As for shortcomings in the book, I do wish Andrews provided some empirical evidence about the “authenticity problematic” that hounds experimental filmmakers who receive funding through institutions like the academy or arts centers. With a built-in anti-institutional logic, the avant-garde fills some filmmakers with a sense of anxiety concerning prizes and tenure-track positions. But without actual quotes from filmmakers, the reader must take it on faith that such anxiety exists (although I grasp the difficulty of getting tenure-track avant-garde filmmakers to confess their itchiness about university support). And I think it’s problematic to assert that “the exploitation is mutual” (136) when it comes to adjunct faculty. Adjunct avant-gardists might be able to use university equipment to make their films while warding off intimations of co-optation in the process. But universities receive far more in the form of underpaid labor. And really, are there any adjunct filmmakers who wouldn’t rather have some sort of steady funding for their work? I honestly don’t know so some interviews with adjuncts would’ve strengthened Andrews’ argument.
Also, Andrews is taken with the field of evolutionary biology and its potential application to art theory. Like cognitive film theory, evolutionary biology aims to jettison the social constructionism of continental theory for a practice grounded in more verifiable phenomenon. His excitement leads to meditations on “humanity’s clear evolutionary bias against pornography” (90-91) and auteurism as a by-product of natural selection. The idea that “the human species has evolutionary origins and material constraints” can certainly invigorate our understanding of art beyond the most egregious vagaries of capital-T Theory. But I find it naïve, at best, to then conclude that “many of the best research programs in the humanities could be made more defensible if they simply stated these assumptions clearly at the outset” (4). Claiming that art valuations have evolutionary origins will do little to prevent the captains of industry from rationalizing academia down to the last pencil as they select to do away with tenure and perhaps even professors themselves.

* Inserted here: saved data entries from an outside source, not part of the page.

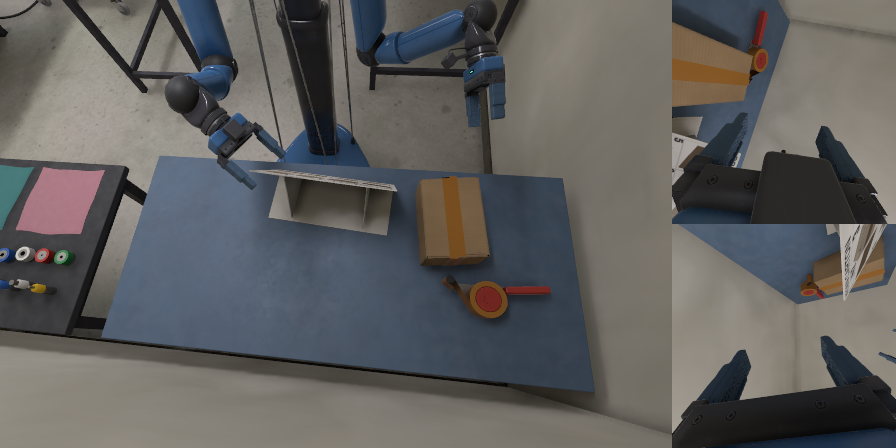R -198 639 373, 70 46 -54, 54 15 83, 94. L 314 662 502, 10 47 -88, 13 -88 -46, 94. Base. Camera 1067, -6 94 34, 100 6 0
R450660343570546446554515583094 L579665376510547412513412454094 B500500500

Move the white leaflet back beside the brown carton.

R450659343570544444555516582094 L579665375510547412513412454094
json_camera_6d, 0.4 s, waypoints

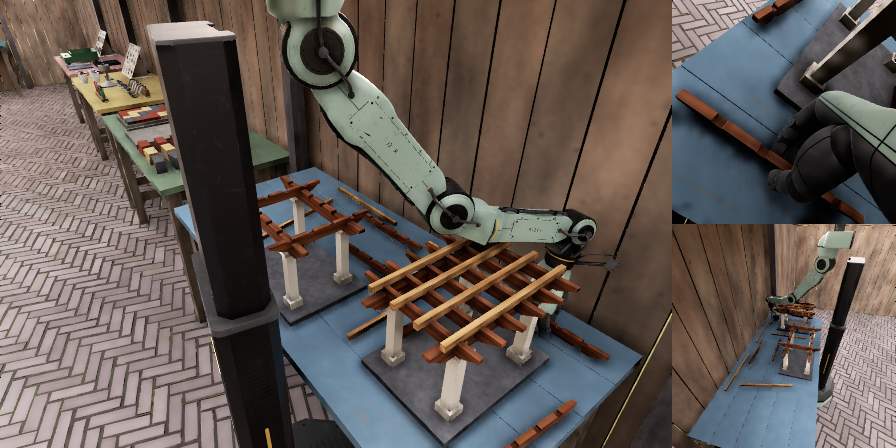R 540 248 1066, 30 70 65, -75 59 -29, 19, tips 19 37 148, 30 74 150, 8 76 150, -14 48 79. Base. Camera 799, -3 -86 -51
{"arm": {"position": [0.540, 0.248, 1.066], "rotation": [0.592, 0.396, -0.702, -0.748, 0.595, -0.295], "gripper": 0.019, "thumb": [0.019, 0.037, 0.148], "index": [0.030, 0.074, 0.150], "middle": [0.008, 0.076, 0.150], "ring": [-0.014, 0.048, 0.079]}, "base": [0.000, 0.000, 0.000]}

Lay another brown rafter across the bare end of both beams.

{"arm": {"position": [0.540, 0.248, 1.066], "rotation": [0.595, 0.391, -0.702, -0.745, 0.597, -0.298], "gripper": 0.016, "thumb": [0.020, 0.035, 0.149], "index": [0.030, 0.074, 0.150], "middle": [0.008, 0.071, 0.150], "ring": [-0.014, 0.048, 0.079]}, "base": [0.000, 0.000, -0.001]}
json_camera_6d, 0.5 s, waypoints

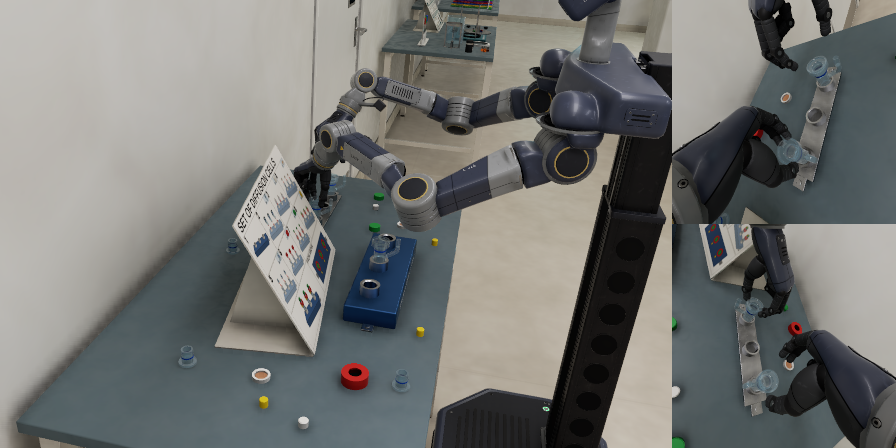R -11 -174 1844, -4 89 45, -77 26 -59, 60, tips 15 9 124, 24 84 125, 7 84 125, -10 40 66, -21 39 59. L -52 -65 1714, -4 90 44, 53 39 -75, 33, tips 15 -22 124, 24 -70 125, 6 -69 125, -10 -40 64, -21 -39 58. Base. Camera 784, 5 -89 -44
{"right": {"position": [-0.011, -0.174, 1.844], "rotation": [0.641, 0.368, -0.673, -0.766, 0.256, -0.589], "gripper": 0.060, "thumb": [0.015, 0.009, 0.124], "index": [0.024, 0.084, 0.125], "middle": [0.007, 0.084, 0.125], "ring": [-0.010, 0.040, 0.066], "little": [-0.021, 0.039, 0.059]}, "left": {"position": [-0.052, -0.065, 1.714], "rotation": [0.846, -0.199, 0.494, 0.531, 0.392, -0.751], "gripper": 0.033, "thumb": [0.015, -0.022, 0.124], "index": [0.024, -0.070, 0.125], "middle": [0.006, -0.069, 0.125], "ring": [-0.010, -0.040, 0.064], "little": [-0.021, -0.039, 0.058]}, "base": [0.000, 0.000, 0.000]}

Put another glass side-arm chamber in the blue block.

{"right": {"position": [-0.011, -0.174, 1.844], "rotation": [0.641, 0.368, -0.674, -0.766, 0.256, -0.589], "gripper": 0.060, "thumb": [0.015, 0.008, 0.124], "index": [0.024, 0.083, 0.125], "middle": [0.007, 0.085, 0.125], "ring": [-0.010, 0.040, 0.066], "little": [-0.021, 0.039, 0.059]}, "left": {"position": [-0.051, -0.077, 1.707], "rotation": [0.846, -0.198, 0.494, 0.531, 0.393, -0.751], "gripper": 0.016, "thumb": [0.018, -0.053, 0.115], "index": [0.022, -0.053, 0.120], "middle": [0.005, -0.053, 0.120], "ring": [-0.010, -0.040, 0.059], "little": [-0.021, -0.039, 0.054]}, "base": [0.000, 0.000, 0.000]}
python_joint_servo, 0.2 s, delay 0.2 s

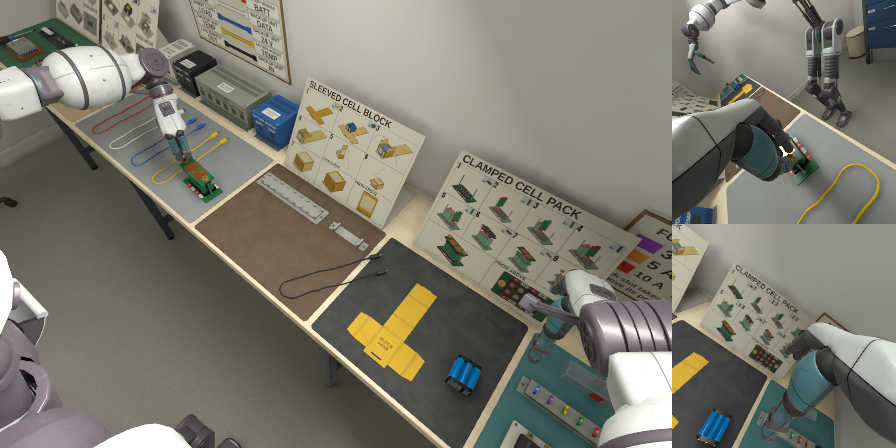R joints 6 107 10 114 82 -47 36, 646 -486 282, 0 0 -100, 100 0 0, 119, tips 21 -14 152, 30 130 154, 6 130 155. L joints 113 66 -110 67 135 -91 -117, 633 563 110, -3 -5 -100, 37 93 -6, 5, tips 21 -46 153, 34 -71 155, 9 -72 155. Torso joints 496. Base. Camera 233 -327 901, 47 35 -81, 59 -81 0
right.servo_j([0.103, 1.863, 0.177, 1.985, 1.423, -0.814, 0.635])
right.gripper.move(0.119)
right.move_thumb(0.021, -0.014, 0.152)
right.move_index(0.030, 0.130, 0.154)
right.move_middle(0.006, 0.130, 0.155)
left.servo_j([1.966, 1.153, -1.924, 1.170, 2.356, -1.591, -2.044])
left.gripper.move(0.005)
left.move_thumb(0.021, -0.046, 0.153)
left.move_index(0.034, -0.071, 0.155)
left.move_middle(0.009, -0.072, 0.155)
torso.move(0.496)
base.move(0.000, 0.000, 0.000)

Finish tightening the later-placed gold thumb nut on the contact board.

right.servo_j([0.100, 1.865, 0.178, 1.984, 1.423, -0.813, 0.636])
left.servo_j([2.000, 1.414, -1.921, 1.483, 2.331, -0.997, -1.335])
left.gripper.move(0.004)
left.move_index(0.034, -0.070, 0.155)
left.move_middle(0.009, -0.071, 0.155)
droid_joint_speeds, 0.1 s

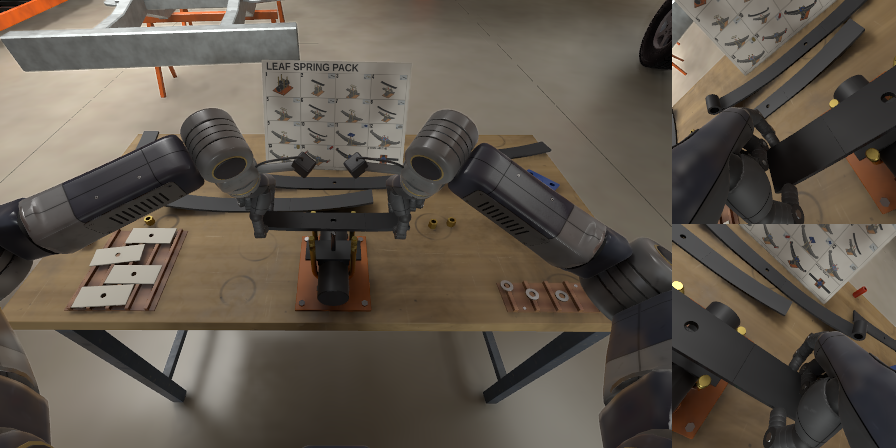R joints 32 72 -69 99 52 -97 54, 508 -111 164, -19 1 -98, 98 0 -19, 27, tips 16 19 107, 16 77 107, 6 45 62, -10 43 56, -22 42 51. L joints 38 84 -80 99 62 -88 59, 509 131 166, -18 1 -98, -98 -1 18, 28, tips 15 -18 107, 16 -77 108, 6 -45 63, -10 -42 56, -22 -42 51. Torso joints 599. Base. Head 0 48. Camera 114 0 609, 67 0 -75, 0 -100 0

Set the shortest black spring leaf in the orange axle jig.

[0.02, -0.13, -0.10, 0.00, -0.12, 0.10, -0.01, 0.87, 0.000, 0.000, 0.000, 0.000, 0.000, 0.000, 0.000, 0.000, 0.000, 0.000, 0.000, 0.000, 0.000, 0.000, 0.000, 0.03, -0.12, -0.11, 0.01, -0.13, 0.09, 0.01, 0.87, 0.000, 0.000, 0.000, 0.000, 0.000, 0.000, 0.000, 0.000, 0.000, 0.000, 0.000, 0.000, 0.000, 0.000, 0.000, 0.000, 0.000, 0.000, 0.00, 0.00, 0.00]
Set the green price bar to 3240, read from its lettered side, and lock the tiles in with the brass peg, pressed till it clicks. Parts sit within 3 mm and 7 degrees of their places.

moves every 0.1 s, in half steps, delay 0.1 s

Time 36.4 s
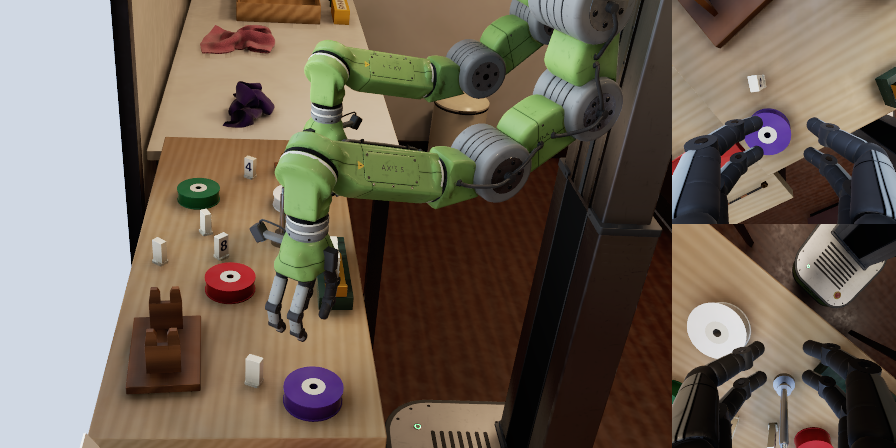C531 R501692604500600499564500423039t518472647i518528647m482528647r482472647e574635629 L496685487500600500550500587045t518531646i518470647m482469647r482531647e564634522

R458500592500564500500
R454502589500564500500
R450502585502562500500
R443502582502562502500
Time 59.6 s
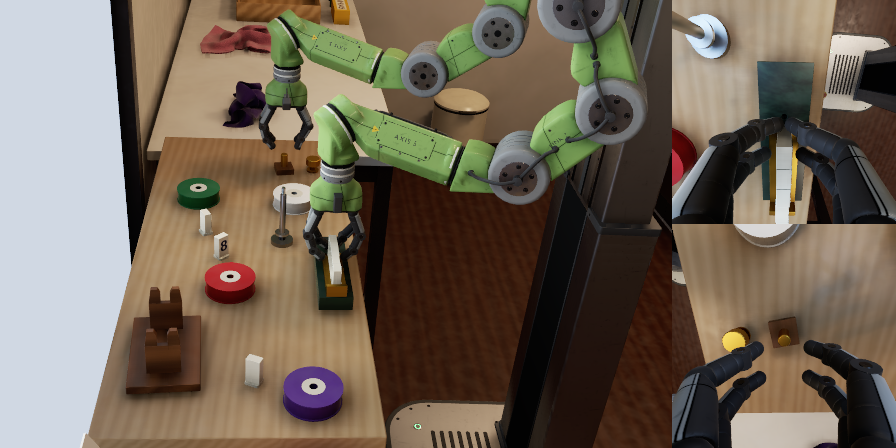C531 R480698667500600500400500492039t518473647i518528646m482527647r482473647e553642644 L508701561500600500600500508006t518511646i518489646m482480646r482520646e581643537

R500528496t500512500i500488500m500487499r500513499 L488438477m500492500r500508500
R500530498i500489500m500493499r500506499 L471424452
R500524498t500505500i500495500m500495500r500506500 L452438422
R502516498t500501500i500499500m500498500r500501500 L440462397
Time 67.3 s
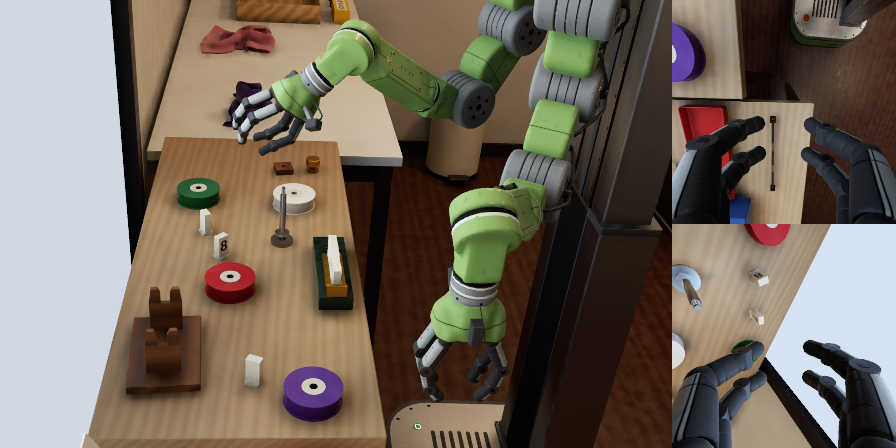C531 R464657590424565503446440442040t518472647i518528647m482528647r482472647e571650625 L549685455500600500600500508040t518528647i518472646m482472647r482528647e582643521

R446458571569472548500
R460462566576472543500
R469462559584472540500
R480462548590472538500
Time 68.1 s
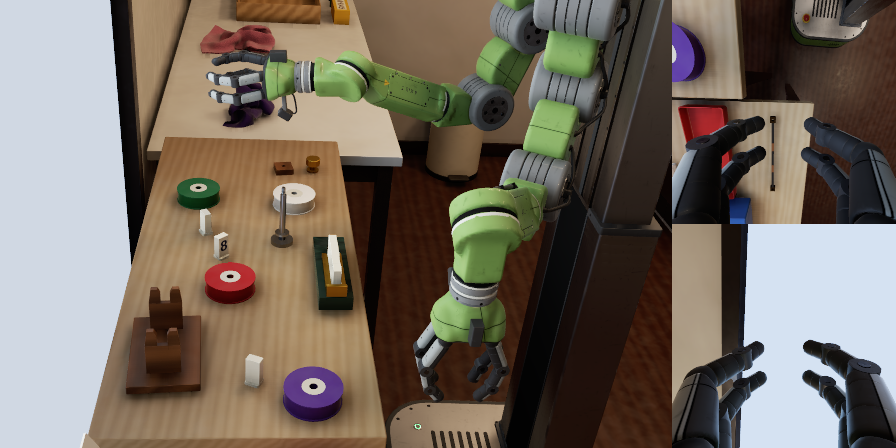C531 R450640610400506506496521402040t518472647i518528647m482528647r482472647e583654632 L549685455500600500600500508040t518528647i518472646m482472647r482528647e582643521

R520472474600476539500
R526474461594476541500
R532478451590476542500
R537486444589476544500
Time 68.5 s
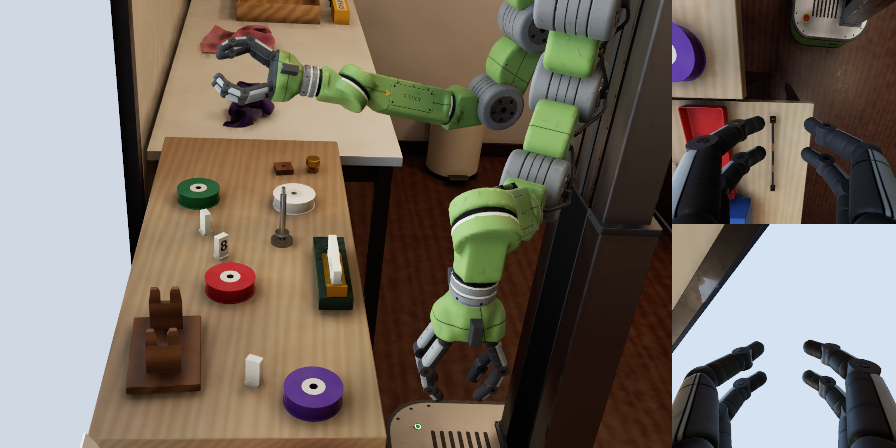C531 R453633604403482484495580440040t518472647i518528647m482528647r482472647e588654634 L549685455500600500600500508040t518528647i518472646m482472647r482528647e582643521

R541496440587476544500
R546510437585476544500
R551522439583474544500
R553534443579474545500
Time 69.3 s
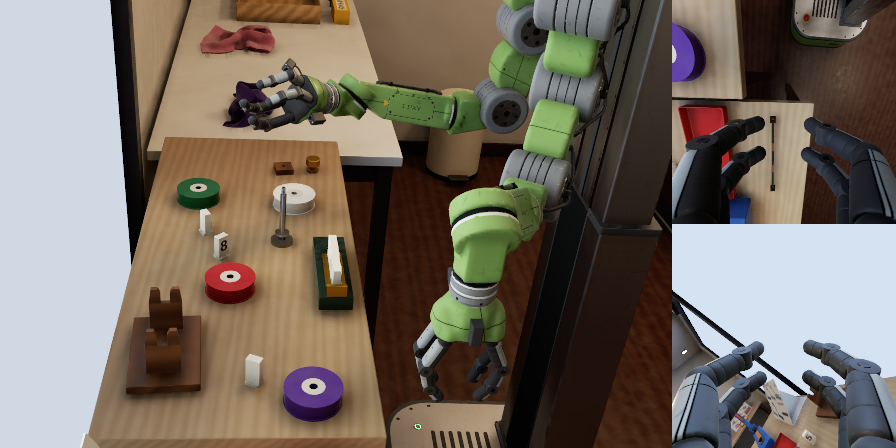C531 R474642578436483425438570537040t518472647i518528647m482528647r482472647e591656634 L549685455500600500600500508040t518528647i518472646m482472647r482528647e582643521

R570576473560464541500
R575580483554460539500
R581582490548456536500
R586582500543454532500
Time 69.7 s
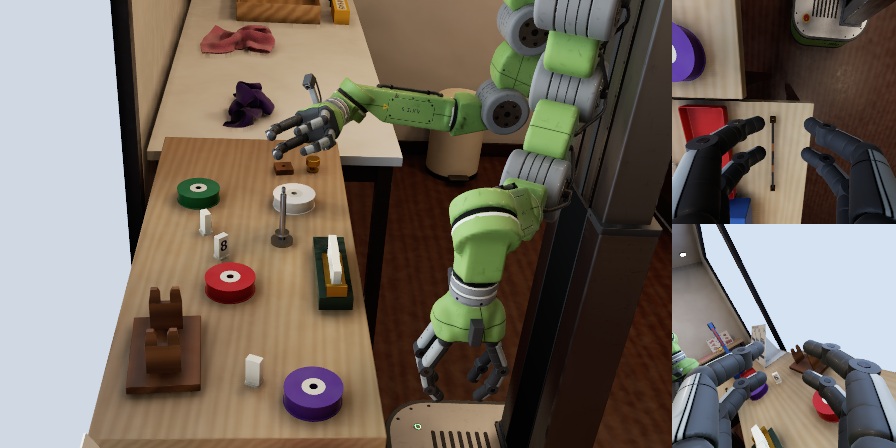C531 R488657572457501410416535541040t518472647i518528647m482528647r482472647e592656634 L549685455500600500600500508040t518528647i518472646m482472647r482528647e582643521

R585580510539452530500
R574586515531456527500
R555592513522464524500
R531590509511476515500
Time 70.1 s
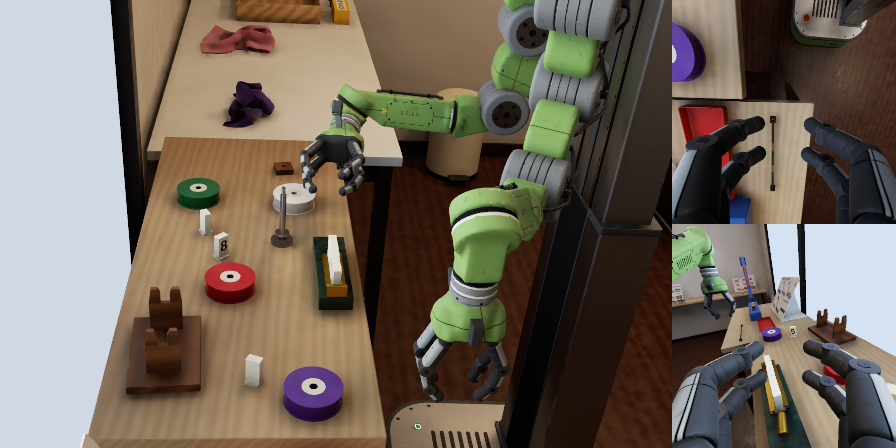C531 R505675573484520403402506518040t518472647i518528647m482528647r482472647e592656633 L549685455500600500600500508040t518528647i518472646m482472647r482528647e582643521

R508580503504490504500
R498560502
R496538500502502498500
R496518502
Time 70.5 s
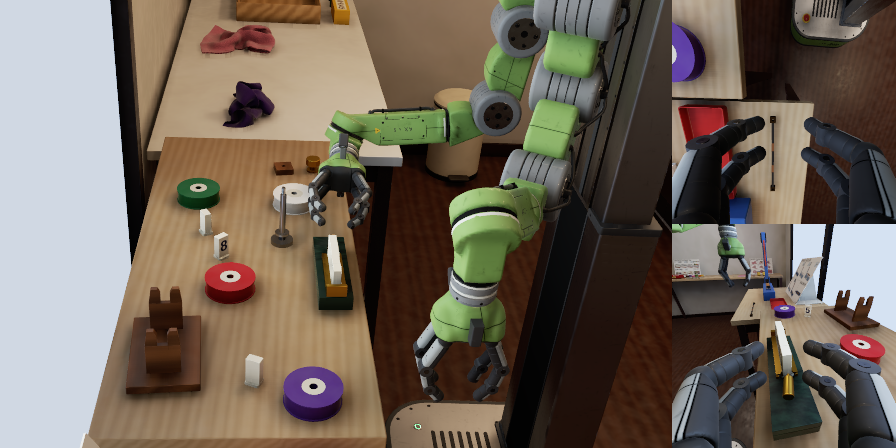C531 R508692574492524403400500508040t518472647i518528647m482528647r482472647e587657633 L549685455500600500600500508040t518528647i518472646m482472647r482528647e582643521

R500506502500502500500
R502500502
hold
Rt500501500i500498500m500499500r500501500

But these are minor quibbles that have little to do with the thrust of this groundbreaking book. Theorizing Art Cinemas summarizes a time when access to cinema has exploded via DVDs, cable, streaming, and torrenting. And with that explosion comes a concomitant expansion of cinephilia and its propensity to disseminate high-art ideals. Familiarizing himself with the previously devalued areas of film activity where these values are now being deposited has opened up Andrews to an overwhelming variety of films. And with that democratic spirit as a guide, readers can use Theorizing Art Cinemas to stoke their passions for any kind of cinema.